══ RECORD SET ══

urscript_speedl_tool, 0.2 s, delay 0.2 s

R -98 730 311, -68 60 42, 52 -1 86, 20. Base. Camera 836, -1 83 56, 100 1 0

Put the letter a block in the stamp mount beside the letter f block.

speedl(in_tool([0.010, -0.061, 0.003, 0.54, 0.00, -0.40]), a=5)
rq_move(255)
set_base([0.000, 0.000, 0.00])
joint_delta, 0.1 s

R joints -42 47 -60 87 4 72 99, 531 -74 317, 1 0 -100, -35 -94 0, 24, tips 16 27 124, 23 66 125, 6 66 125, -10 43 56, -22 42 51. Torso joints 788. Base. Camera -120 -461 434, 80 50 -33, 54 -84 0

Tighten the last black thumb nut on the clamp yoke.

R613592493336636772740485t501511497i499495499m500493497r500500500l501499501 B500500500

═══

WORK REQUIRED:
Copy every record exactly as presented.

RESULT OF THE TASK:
urscript_speedl_tool, 0.2 s, delay 0.2 s

R -98 730 311, -68 60 42, 52 -1 86, 20. Base. Camera 836, -1 83 56, 100 1 0

Put the letter a block in the stamp mount beside the letter f block.

speedl(in_tool([0.010, -0.061, 0.003, 0.54, 0.00, -0.40]), a=5)
rq_move(255)
set_base([0.000, 0.000, 0.00])
joint_delta, 0.1 s

R joints -42 47 -60 87 4 72 99, 531 -74 317, 1 0 -100, -35 -94 0, 24, tips 16 27 124, 23 66 125, 6 66 125, -10 43 56, -22 42 51. Torso joints 788. Base. Camera -120 -461 434, 80 50 -33, 54 -84 0

Tighten the last black thumb nut on the clamp yoke.

R613592493336636772740485t501511497i499495499m500493497r500500500l501499501 B500500500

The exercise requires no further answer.